How this process is done?
Posted

okay, you need to distinguish between
1. building a 1 petabytes data set
Usually, you don't build a single 1 petabytes database by importing a 1 PB file, usually a PB database get built up over time, one small piece a time

2. running an analysis of 1 petabytes data set
Hadoop HDFS (Hadoop Distributed File System) - for example, each slave stores 1TB of the total 1 PB and you want to find Max(x) from this 10PB data set distributed over 1000 slaves (1TB/1PB). Hadoop does this by running Max calculation on each slaves (each on separate machine). Client can run a separate "max" computation over ten results (max of 1TB) from 1000 slaves.

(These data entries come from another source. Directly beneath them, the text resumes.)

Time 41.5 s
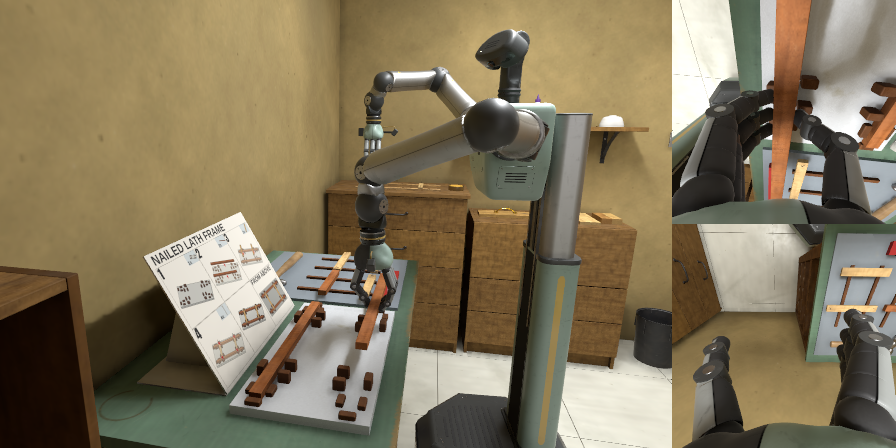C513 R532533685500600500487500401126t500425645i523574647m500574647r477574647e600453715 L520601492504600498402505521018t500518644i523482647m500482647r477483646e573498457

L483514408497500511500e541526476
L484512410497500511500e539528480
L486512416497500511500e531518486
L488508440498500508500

This way, you don't ever need assemble the entire 1PB in memory.

This makes Hadoop very/lineraly scalable.
 
Share this answer
 
Comments
CPallini 21-May-18 9:21am    
5.
May be this link could help you
http://www.youtube.com/watch?v=ziqx2hJY8Hg[^]
 
Share this answer
 

This content, along with any associated source code and files, is licensed under The Code Project Open License (CPOL)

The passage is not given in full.